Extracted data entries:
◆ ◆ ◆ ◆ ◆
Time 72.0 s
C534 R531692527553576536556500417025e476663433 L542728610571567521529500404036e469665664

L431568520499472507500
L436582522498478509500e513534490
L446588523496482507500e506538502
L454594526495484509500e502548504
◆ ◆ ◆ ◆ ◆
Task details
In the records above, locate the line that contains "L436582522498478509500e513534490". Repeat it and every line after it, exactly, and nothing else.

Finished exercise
L436582522498478509500e513534490
L446588523496482507500e506538502
L454594526495484509500e502548504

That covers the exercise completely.